Unweigerlich wurden bei dem Crash Erinnerungen an Schumachers bislang schwersten Unfall - am 20. Juni 2004 in Indianapolis - wach. Damals war er im BMW-Williams mit über 300 Stundenkilometern in die Begrenzungsmauer geprallt. Doch während seinerzeit eine Zwangspause von sechs Rennen folgte, kam er diesmal mit dem Schrecken davon. "Ich habe einen verspannten Nacken, das liegt aber daran, dass ich Seitenschläfer bin", sagte Ralf Schumacher. Bruder Michael atmete nach der Entwarnung auf: "Das sah auf den ersten Blick heftig aus."

Fortsetzung der Pannen- und Pechsträhne

Der von Ralf Schumacher mehrfach kritisierte Klassiker in den engen Straßen des Fürstentums war von Beginn an die Fortsetzung einer Pannen- und Pechsträhne. Nachdem er in Imola in der Boxengasse Nick Heidfeld behindert und deshalb aus den Punkterängen gefallen war, bremste ihn in Monaco Reifenhersteller Michelin frühzeitig aus. Wegen eines nicht gekennzeichneten neuen linken Vorderreifens bekam er eine Zeitstrafe von einer halben Sekunde aufgebrummt. "Das war nicht sehr erfreulich", befand er, auch wenn von Michelin postwendend das Pardon für den peinlichen Patzer kam.
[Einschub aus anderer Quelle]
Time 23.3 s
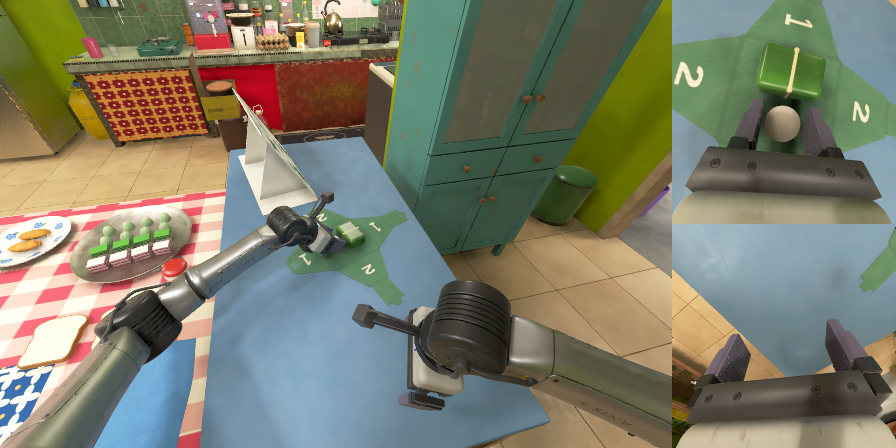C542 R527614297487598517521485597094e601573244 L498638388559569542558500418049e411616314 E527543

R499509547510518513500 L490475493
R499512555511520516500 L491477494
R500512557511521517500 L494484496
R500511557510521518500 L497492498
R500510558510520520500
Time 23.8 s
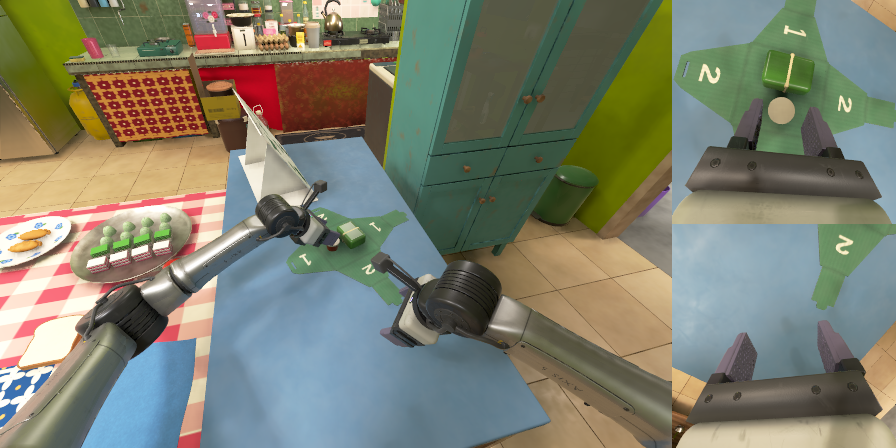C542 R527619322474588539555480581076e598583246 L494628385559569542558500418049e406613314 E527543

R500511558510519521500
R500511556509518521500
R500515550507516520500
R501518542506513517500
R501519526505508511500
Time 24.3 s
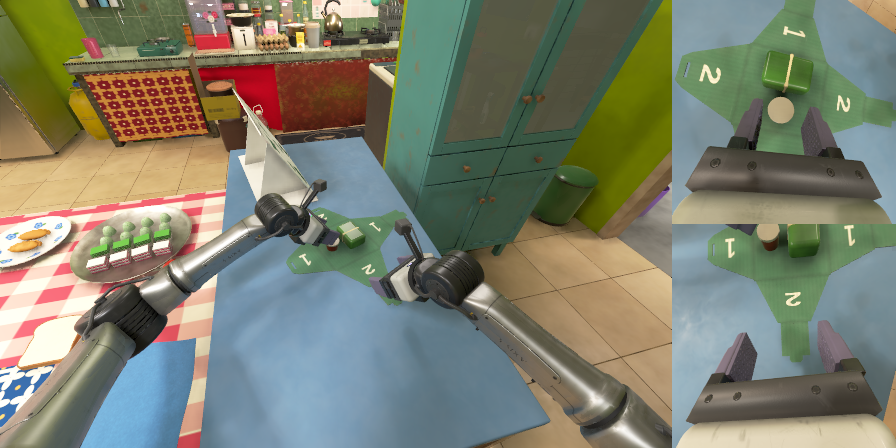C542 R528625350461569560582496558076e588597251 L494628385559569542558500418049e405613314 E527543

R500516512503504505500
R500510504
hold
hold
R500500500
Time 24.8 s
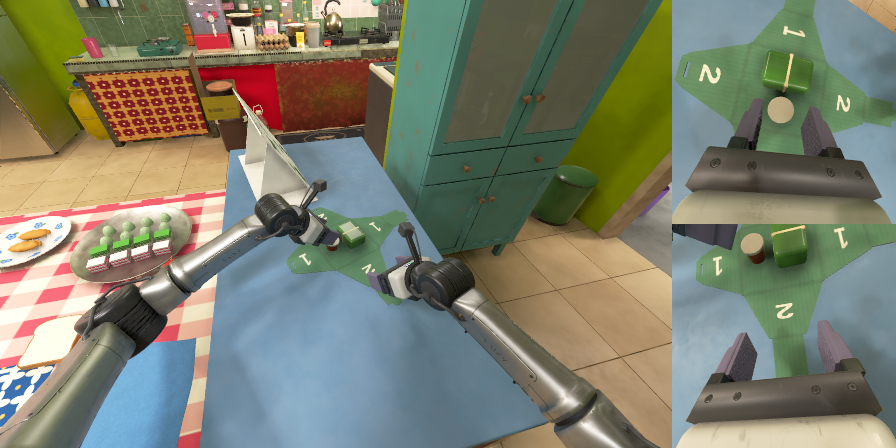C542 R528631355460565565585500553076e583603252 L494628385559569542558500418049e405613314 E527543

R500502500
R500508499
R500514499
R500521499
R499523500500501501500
Auf dem Stadtkurs in Monaco hatte sich Ralf Schumacher vor fünf Jahren bei einem Unfall eine tiefe Schnittwunde im Unterschenkel zugezogen. Im Vorjahr war ihm nach einem Getriebeproblem im Tunnel der nun in der WM-Wertung führende Spanier Fernando Alonso ins Auto gekracht. Kein Wunder, dass er nach der Attacke seine Bruders so heftig reagierte.